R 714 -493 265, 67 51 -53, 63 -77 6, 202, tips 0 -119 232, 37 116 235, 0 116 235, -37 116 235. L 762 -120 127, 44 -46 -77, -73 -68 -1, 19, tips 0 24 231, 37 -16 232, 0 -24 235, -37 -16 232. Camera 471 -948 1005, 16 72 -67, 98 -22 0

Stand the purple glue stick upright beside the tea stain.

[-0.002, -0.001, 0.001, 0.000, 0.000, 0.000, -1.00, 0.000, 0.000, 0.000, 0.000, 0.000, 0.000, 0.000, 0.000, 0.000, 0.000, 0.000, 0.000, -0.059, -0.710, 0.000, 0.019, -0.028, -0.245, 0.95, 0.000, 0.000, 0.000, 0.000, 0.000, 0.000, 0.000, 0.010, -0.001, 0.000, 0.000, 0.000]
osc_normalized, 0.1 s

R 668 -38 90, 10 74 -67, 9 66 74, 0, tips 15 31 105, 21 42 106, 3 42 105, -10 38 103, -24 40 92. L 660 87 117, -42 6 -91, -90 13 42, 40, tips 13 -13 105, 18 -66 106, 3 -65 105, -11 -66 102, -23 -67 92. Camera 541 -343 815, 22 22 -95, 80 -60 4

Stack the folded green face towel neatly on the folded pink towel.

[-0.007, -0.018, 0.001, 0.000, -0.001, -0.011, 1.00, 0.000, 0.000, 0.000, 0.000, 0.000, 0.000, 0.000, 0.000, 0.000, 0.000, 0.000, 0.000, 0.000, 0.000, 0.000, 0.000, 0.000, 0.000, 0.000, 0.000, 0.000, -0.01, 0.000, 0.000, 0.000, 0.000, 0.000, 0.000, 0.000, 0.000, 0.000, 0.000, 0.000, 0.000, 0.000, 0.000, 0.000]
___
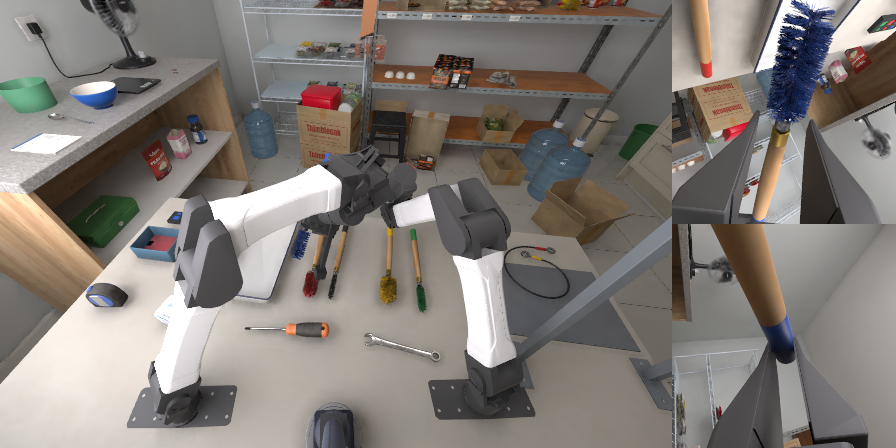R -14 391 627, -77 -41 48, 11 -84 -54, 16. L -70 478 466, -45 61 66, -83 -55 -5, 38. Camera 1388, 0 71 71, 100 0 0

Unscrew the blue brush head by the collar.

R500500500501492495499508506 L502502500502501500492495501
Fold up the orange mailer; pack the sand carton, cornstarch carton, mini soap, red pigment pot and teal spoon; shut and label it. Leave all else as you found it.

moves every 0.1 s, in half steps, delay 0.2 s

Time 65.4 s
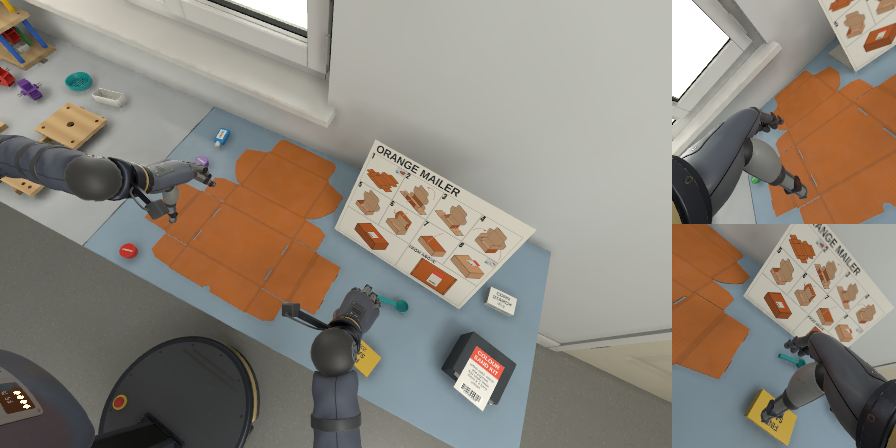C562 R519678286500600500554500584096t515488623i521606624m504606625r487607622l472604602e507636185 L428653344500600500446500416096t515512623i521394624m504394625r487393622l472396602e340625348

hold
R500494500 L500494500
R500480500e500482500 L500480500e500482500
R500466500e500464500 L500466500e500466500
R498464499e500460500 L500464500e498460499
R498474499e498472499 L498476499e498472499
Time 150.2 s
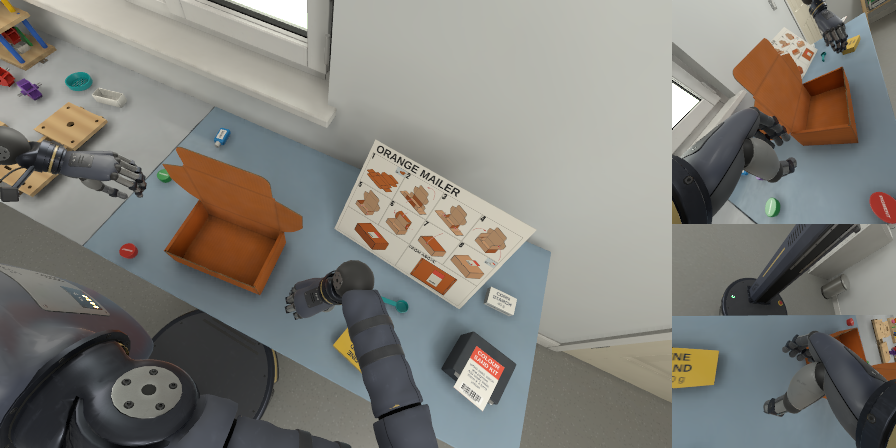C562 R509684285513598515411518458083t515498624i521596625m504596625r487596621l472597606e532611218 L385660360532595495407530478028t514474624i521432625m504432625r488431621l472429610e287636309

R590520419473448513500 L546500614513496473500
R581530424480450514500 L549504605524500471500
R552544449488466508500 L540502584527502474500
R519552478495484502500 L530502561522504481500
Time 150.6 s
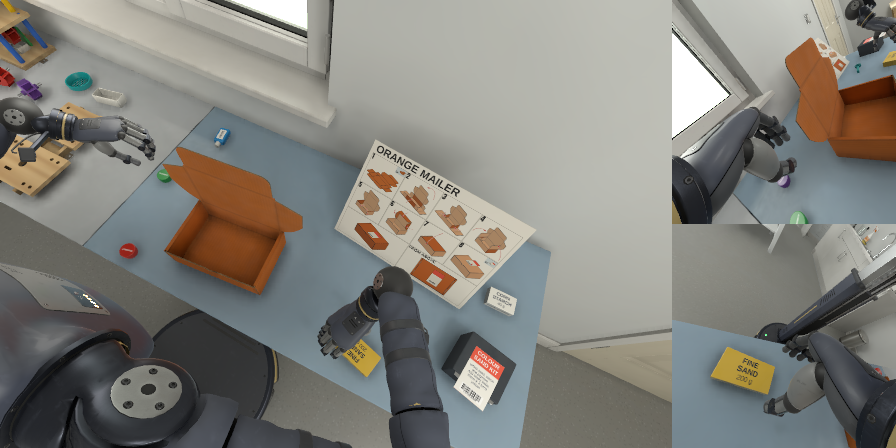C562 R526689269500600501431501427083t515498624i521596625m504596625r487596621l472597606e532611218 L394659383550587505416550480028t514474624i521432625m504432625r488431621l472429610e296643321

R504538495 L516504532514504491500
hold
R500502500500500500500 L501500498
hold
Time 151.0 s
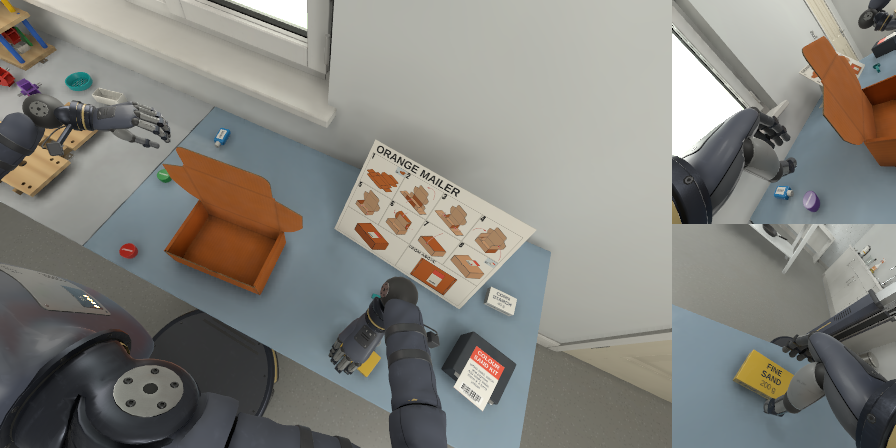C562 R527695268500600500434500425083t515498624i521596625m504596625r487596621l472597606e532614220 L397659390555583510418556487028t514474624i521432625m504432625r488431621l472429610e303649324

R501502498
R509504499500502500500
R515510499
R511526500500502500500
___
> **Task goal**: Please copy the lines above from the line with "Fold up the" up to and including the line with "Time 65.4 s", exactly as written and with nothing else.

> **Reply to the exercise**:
Fold up the orange mailer; pack the sand carton, cornstarch carton, mini soap, red pigment pot and teal spoon; shut and label it. Leave all else as you found it.

moves every 0.1 s, in half steps, delay 0.2 s

Time 65.4 s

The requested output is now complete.